Florida Supreme Court reprimands judge for behavior during Parkland school shooting trial

The Florida Supreme Court has publicly reprimanded the judge who oversaw the sentencing of the Parkland high school shooter on Monday for showing bias against the prosecution.

The unanimous decision followed the June recommendation of the Referee Qualification Commission. The panel found that District Judge Elizabeth Scherer violated several rules governing judges’ conduct during last year’s trial in her handling of Nicholas Cruz’s public defenders. The six-month trial ended with Cruz being sentenced to life in prison for the 2018 murder of 14 students and three staff at Marjorie Stoneman Douglas High School after the jury failed to unanimously agree that he deserved the death penalty.

The 15-member panel found that Scherer “wrongly chastised” lead public defender Melisa McNeil and her team, wrongly accused one of Cruz’s lawyers of threatening her child, and improperly hugged members of the prosecution in the courtroom after the trial concluded.

The commission, made up of judges, lawyers and citizens, acknowledged that “the worldwide publicity around the case has created stress and tension for all involved.”

Despite this, the commission stated that judges must “ensure due process, order and decorum and act with dignity and respect at all times to promote the integrity and impartiality of the judiciary.”

Scherer came off the bench at the end of last month. The 46-year-old former prosecutor was appointed to the court in 2012, and Cruz’s case was her first capital murder trial. Broward County’s computerized system randomly assigned her a Cruz case shortly after the shooting.

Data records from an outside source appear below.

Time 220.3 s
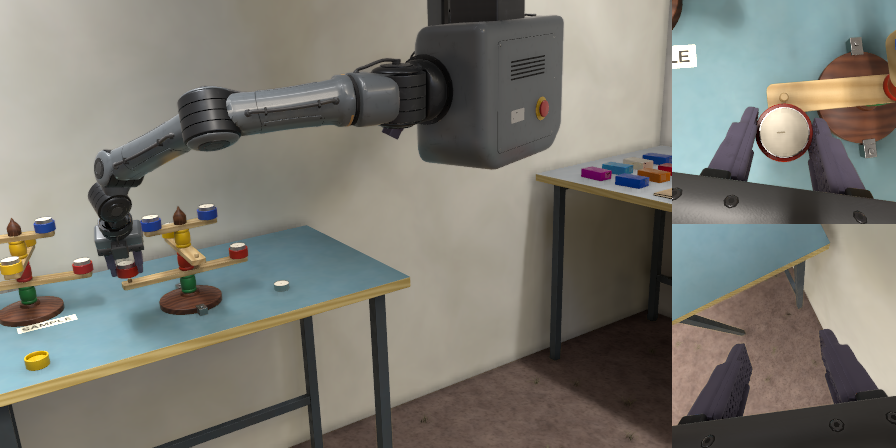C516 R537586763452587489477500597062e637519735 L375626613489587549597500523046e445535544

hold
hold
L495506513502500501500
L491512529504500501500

The way Scherer handled the case was often praised by the parents and spouses of the victims, who said she treated them with professionalism and kindness. But her clashes with Cruise’s lawyers and others have sometimes drawn criticism from lawyers.

After sentencing Cruz, 24, to life in prison without parole, as required, Scherer stood up from the bench and hugged members of the prosecution and the families of the victims. She told the commission that she also offered to hug the defense team.

That action led the Supreme Court in April to remove her from overseeing petitions for the conviction of another defendant, Randy Tandydor, who was sentenced to death for the 2019 murder of his landlord. One of the prosecutors in the case was also on Cruz’s team, and during the Tundidor hearing a few days after Cruz’s sentencing, Scherer asked the prosecutor how he was holding up.

The court said Scherer’s actions gave at least the appearance that she could not be fair to Tundidor.